The increase in births to women in older age groups doesn’t surprise Jarosz — and it’s not really new, either, she added. “One of the things to keep in mind is births to women in their early, mid, even late 40s is not a surprise historically.” She said that when baby boomers were born between 1946 and 1964, many of their mothers were in their 40s — at numbers “at least comparable, if not higher than what we’re seeing today.”

The provisional birthrate for women 45 and older is low, at 1.1 births per 1,000 women, but the number of births to women in this age category increased by 12%, per the report.

Jarosz said the slight decline in births in the age 30-34 category was “a little more unexpected in part because there was some optimism that maybe people were just delaying childbirth in 2021.
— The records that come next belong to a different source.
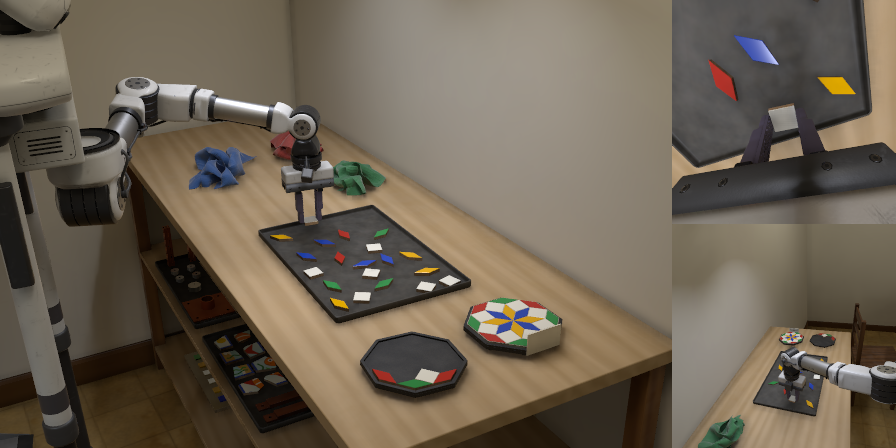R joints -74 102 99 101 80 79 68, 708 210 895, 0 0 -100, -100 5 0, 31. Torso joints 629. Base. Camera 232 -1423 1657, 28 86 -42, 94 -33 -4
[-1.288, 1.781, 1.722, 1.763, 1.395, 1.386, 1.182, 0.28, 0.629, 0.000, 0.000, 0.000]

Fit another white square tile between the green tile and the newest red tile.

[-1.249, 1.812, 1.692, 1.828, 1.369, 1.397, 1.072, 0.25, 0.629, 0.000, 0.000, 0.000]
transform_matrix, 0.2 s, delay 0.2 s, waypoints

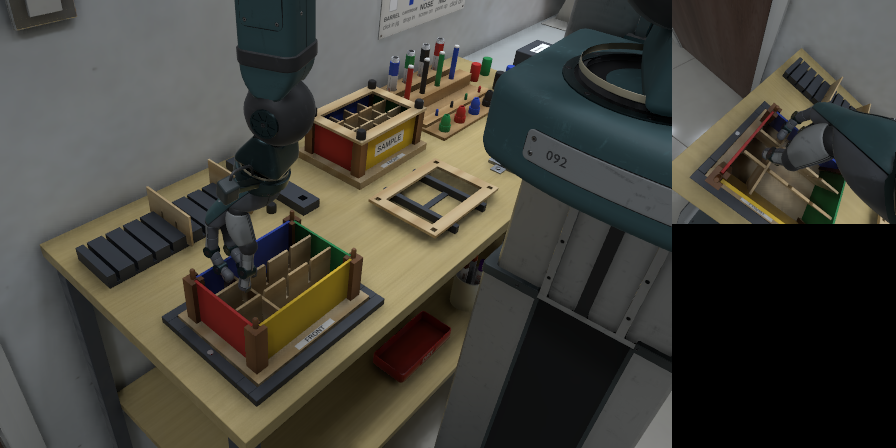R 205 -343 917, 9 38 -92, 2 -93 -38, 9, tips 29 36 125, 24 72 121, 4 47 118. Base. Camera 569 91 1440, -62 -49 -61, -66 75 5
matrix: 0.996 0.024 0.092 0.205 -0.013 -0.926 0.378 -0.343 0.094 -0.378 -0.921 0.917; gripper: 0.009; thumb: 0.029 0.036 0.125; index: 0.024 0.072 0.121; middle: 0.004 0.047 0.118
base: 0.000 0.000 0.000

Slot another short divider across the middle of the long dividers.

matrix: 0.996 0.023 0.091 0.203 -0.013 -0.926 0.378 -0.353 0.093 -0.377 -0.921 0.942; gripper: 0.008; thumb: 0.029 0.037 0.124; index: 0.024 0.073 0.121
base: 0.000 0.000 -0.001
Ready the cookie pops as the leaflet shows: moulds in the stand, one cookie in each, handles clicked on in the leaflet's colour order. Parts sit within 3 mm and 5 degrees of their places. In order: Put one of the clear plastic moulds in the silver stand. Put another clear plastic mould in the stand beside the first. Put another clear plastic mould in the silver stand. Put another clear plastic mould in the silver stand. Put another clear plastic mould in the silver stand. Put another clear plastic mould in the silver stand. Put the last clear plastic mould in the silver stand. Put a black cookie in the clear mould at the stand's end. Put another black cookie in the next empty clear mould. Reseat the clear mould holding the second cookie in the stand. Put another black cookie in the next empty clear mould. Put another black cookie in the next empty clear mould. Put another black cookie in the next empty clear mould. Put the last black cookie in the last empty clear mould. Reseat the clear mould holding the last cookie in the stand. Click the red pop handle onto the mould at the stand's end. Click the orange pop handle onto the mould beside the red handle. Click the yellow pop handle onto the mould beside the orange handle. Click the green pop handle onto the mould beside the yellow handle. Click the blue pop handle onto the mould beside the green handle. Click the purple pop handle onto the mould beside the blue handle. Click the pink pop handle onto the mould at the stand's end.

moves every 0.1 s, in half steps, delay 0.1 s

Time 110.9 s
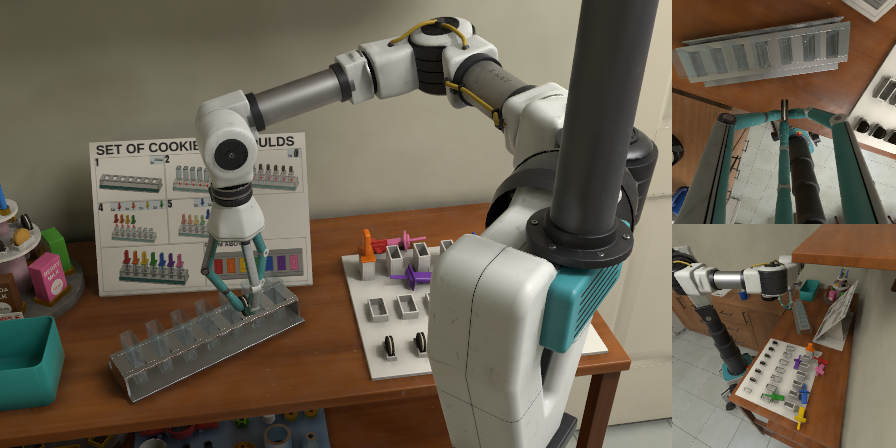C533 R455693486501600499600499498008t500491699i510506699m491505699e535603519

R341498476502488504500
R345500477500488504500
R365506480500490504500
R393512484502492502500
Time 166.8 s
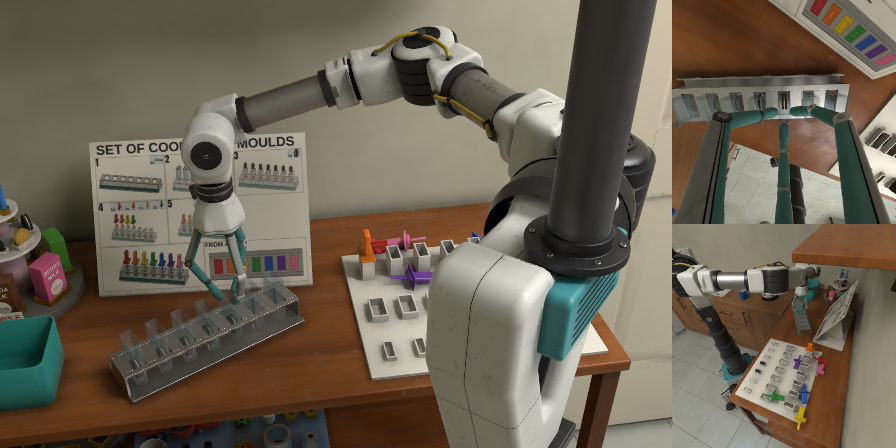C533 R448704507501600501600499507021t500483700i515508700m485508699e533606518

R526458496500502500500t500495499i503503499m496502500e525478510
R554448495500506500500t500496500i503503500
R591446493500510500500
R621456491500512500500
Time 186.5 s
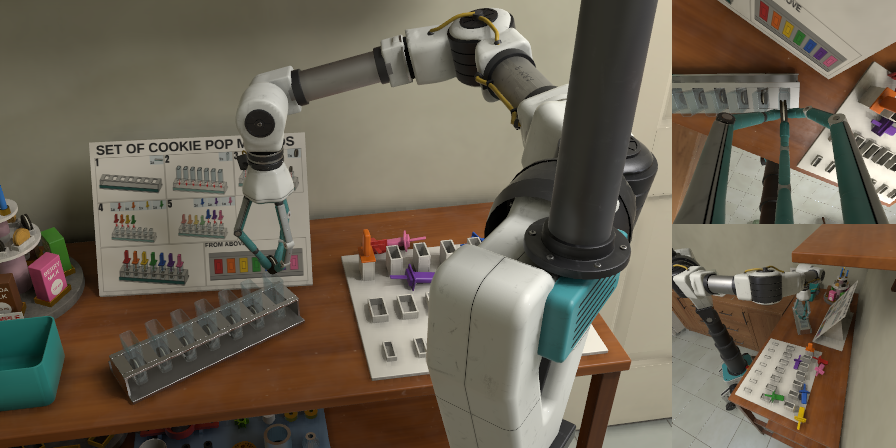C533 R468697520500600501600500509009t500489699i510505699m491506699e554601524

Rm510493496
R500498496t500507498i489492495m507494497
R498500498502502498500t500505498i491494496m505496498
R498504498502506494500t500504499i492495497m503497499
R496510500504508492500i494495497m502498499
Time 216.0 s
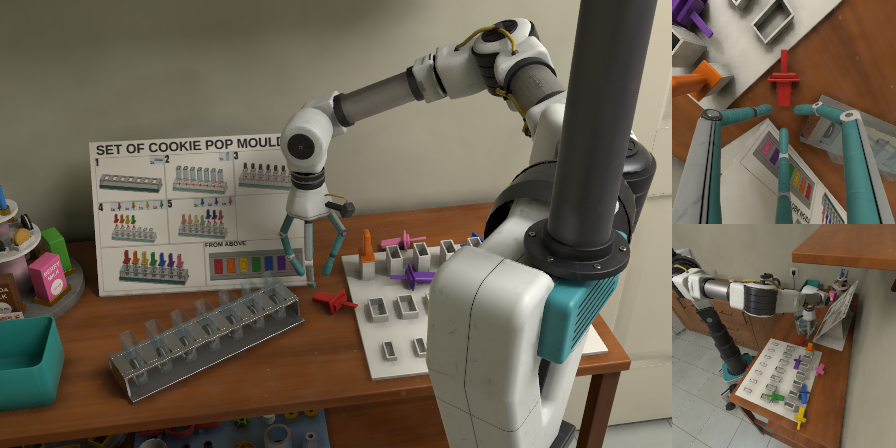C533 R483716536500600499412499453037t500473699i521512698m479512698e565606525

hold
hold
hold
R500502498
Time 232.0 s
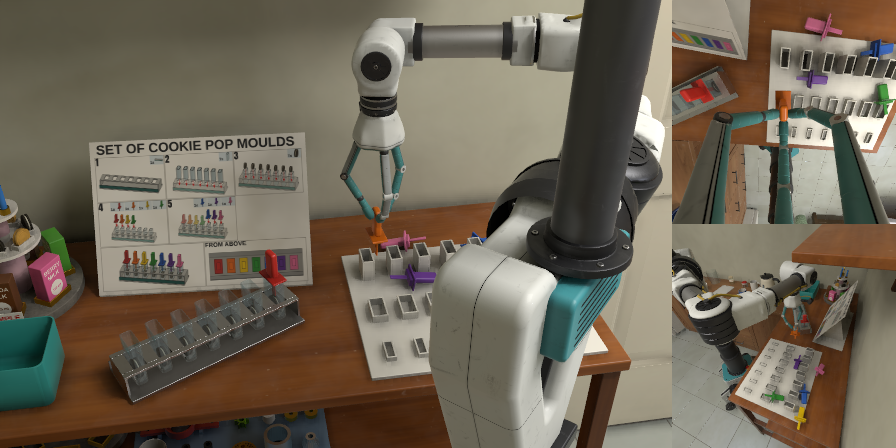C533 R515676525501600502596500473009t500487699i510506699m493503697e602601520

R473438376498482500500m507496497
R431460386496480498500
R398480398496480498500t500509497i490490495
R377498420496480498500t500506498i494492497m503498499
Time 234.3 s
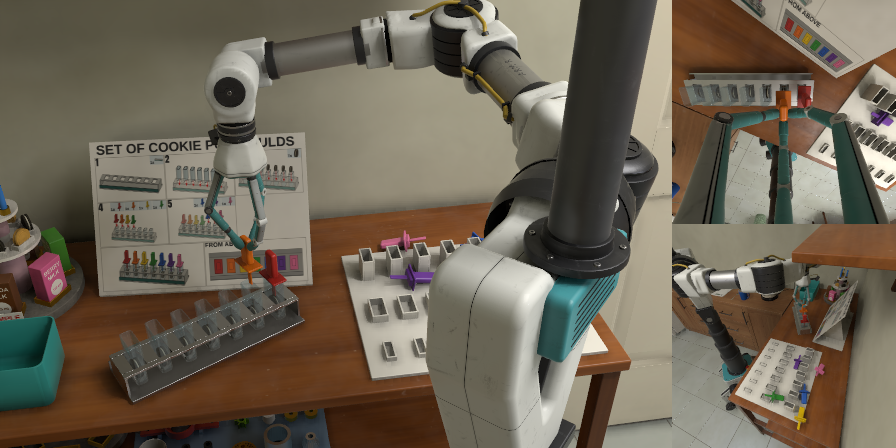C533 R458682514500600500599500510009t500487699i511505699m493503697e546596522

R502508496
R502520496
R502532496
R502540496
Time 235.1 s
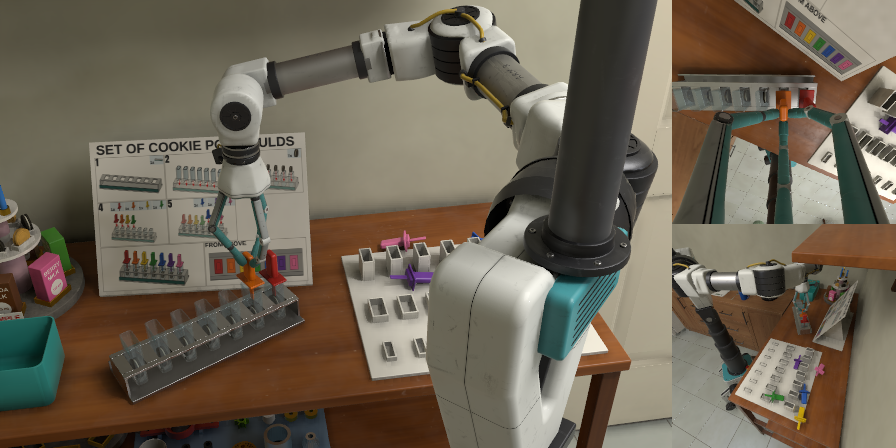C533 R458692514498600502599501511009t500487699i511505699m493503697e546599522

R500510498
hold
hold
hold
It could reflect some structural issues in the country and not adequate supportive policy for people to feel confident in choosing to have children, she noted. Her list of challenges includes lack of paid leave, difficulty affording high-quality child care and housing costs that are “extremely expensive,” she said. “The fact births are going down for that age group implies those forces are at work.”

The report said the numbers represent a 3% decrease in births to American Indian, Alaska Native and white women and a 1% decline among Black women. Births to Asian women rose by 2%, while they rose by 6% for Native Hawaiian or other Pacific Islander women and Hispanic women.

The report also notes that the rate at which babies are delivered by cesarean increased slightly again for the third year to 32.2% in 2022, while the C-section rate for women with low-risk pregnancies remained unchanged at 26.3%. Low-risk pregnancies are singelton babies who are considered full-term (at least 37 weeks gestation) and are in proper head-first delivery position.

The preterm birthrate dropped 1% to 10.38%.